It’s surprising what you don’t miss. I was last in a pub on my birthday, and if you’d told me back then that almost four full months later I wouldn’t have been in one since, I’d probably have been quite glum. As it is, I can’t honestly say I’m pining for a pub crawl, although I’d like to spend a few hours with many of the people with whom I used to go for a pint. And come to think of it, I suppose I miss having enough money to go to the pub. But the sight of sweaty crowds on the streets of London, paying £6 a pop to drink beer out of milk cartons and plastic bottles, and then using alleyways as urinals, has brought the point home – was it ever that much fun anyway?
It’s Friday 3rd July and in England, the pubs are reopening tomorrow, while theatres and concert halls are remaining resolutely shut. As with aeroplanes a few weeks ago, many of my exasperated colleagues are asking: if pubs are deemed safe, how can a theatre not be?
My dear friend Brindley Sherratt has pithily suggested that we hire a 747 and perform an opera in the fuselage, highlighting the absurdity of the current situation. Our frustration is understandable, as we read daily reports of theatres closing or laying off staff, and we watch our own resources of finance and enthusiasm dwindle. As individuals and an industry, we can’t take much more of this.
But debating the relative safety of flights, pubs, theatres and various other set-ups is missing the point, and by arguing on that basis we risk spiking our own guns. Back in March, Tomas Pueyo described the strategy for tackling this pandemic as having two stages: the Hammer – where we go into a strict lockdown to bring the infection down to a manageable rate; and the Dance – where we loosen up in various stages in order to keep the much-discussed basic reproduction number, R0, below 1.
He uses the metaphor of a dance, because there is inevitably a degree of slow-slow-quick-quick-slow in all of this. As society opens up, the chaotic nature of how a virus spreads will inevitably lead to further outbreaks which are localised and unpredictable. The measures to counteract that have to be agile. So the bottom line is not whether, for example, pubs or shops or cinemas or theatres are safe. None of them are entirely risk-free under the current circumstances. But how quickly can they be shut back down if necessary with minimal notice?

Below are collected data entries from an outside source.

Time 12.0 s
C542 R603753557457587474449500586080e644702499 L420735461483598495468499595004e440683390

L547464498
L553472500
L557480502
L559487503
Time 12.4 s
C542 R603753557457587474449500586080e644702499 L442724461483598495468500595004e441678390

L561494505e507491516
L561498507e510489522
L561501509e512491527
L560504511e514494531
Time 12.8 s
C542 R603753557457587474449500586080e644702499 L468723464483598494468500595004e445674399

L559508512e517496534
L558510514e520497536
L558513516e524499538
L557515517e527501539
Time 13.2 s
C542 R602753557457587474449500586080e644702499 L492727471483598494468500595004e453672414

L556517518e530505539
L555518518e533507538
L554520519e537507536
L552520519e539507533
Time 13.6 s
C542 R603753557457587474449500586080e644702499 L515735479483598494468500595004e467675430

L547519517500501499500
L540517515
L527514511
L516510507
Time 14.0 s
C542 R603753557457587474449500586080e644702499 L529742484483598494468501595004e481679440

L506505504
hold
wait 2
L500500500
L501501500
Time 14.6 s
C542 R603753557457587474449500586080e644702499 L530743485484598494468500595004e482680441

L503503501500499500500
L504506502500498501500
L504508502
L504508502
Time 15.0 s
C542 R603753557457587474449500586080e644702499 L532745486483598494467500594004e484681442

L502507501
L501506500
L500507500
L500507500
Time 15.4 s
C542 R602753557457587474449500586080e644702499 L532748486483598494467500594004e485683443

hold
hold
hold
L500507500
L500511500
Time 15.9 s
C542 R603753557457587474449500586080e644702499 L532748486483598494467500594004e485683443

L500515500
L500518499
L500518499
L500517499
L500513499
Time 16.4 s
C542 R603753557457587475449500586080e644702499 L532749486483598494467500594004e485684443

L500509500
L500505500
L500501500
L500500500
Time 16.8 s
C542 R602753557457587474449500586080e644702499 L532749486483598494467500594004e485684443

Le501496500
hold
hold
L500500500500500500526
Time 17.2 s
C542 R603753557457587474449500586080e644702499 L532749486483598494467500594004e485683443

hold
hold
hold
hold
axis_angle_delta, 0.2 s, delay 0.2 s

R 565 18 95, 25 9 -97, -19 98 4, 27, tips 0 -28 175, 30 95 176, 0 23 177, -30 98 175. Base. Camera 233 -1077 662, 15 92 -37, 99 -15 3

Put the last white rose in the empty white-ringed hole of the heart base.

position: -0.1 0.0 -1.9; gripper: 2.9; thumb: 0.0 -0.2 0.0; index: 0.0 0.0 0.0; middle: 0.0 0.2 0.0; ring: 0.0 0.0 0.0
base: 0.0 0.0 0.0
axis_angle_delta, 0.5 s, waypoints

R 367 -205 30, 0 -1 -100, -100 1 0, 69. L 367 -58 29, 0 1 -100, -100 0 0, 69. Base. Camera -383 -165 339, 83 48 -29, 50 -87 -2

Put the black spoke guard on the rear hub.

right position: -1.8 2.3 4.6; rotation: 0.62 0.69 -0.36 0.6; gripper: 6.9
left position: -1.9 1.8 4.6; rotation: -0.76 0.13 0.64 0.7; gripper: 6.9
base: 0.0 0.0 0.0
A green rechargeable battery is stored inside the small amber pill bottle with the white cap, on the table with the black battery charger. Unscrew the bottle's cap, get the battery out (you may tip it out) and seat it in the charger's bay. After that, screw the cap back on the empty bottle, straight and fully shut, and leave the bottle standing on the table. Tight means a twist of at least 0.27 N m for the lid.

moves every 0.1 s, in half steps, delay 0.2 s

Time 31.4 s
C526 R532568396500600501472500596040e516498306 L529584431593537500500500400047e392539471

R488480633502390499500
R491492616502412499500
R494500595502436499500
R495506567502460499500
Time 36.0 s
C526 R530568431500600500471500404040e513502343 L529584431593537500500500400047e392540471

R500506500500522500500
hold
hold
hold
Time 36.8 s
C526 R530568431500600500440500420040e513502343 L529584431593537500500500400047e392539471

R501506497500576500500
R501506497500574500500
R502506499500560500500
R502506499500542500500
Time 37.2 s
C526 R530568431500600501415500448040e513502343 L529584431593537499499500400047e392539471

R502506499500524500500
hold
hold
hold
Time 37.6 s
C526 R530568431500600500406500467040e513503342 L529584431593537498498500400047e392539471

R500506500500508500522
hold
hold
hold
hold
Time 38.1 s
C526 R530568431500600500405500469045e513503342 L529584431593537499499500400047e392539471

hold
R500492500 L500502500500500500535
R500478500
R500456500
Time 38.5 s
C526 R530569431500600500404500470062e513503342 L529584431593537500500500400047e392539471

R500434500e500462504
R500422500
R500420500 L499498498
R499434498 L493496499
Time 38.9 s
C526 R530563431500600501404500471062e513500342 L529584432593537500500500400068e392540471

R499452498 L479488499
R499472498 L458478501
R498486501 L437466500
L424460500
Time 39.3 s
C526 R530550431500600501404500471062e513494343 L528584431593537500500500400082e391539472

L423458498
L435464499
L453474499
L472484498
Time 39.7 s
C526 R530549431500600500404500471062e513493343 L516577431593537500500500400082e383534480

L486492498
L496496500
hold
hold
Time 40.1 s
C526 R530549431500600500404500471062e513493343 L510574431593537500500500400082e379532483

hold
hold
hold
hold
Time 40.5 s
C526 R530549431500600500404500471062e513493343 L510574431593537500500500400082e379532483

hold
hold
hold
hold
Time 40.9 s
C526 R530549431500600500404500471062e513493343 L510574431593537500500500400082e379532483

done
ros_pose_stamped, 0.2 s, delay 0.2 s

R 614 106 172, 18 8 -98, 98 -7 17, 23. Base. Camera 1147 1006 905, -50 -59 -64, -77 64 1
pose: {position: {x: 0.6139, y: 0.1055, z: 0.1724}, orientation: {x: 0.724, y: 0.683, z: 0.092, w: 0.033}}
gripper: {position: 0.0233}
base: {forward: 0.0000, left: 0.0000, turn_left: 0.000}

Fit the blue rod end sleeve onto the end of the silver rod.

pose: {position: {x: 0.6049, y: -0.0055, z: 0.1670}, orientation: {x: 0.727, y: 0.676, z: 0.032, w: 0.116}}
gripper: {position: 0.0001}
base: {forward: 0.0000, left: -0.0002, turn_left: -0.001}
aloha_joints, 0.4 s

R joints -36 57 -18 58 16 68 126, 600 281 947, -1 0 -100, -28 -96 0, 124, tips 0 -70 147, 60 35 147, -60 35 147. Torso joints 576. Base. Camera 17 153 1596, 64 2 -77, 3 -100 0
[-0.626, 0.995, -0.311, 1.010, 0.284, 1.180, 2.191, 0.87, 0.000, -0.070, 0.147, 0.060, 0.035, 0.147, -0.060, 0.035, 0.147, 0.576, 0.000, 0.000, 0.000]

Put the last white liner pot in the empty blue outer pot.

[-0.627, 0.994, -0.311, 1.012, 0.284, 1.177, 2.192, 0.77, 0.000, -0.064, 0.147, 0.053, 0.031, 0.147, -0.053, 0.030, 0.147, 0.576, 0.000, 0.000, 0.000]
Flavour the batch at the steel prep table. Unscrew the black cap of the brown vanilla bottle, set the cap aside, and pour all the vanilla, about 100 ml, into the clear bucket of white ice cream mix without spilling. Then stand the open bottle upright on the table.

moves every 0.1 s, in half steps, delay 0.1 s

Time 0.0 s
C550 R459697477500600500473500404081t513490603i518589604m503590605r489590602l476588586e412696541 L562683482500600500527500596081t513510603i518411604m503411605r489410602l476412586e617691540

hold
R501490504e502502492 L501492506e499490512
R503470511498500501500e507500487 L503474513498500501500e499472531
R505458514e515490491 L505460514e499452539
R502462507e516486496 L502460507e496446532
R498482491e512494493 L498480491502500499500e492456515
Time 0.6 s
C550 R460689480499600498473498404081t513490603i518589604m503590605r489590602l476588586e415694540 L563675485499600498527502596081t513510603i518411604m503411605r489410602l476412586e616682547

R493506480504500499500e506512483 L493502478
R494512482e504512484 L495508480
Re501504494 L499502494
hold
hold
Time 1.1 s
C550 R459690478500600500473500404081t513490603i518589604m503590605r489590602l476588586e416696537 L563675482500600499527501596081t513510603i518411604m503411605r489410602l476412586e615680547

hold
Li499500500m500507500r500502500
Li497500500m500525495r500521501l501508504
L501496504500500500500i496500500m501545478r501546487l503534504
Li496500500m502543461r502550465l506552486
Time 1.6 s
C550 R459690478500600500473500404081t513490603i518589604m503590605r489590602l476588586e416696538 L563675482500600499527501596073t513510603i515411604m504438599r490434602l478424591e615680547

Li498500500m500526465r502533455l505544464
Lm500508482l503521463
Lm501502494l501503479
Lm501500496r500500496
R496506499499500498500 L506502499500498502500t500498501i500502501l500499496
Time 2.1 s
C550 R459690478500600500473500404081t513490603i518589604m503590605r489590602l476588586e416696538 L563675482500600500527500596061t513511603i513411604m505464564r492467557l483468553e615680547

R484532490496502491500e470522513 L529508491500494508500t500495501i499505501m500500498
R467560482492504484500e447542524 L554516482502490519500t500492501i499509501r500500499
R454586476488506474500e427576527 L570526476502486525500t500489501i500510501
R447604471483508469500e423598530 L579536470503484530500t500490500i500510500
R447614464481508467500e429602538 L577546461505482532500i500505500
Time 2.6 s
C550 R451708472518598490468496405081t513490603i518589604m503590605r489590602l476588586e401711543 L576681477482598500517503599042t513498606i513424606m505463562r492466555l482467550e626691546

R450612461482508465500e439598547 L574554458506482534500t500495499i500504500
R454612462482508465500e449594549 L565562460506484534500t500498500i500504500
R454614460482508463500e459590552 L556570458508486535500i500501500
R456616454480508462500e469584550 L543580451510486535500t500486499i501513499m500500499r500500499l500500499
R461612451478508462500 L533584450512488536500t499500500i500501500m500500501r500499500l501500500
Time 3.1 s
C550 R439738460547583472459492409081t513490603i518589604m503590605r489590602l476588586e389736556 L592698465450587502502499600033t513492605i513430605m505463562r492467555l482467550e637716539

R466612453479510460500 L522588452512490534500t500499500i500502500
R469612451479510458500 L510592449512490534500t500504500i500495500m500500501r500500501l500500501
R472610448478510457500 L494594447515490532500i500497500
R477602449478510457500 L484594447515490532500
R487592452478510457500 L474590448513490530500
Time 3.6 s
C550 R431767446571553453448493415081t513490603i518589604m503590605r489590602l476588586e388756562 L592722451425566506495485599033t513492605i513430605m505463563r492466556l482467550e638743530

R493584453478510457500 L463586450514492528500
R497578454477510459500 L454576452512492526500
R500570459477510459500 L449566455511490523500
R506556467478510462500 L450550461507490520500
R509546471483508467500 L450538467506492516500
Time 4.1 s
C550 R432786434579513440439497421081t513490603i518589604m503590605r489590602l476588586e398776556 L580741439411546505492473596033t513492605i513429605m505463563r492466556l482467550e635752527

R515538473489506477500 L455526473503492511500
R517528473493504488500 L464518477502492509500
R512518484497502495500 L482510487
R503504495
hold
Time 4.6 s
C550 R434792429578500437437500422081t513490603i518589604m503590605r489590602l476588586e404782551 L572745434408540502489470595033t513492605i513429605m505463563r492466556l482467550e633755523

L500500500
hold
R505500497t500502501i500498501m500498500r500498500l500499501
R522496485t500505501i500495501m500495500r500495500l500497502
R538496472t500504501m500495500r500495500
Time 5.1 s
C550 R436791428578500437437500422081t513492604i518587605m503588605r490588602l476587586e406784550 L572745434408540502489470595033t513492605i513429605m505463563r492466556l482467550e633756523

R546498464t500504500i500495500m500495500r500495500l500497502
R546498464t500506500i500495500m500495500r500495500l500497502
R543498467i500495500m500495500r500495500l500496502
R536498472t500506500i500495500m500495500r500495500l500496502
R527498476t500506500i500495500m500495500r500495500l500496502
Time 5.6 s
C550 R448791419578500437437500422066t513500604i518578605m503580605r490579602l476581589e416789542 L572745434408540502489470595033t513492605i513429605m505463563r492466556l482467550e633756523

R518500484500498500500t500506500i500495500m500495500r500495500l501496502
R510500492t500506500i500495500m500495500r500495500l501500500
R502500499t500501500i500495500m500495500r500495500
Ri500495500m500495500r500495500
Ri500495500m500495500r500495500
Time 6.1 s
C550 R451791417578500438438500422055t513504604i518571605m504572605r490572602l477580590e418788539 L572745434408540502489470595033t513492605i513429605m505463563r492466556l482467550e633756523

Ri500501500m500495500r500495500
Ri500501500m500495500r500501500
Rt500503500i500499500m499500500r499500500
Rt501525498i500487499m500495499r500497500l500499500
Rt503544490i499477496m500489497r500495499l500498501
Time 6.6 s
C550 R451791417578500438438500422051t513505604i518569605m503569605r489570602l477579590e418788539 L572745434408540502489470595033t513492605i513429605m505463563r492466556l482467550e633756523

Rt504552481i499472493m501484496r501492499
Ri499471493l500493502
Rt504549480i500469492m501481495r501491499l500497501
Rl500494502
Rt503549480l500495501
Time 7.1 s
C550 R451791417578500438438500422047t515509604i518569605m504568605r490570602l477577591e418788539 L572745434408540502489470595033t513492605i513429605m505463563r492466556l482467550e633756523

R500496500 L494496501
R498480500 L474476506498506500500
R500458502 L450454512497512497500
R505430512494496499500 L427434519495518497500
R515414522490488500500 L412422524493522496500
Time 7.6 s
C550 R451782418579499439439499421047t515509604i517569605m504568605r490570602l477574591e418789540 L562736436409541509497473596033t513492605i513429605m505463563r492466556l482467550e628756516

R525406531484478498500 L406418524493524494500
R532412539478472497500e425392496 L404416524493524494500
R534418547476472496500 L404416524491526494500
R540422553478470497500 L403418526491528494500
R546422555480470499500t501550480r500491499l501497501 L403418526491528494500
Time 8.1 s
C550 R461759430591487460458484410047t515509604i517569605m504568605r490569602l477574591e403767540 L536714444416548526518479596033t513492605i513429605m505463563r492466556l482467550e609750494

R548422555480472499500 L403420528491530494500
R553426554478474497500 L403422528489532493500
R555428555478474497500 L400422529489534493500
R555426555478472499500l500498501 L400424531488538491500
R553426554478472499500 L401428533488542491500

To some extent it’s also a question of priorities, and there can be no denying that theatre and live music are clearly further down the government’s pecking order than beer and football and Primark. But it’s equally clear that it’s harder when it comes to performing arts venues. We need time to plan, prepare, rehearse and launch – months rather than days or weeks. Smaller-scale operations might be a bit more agile, and generously subsidised ones may have more options on the table. But ultimately they all need time and stability, to a far greater extent than a pub or a cinema.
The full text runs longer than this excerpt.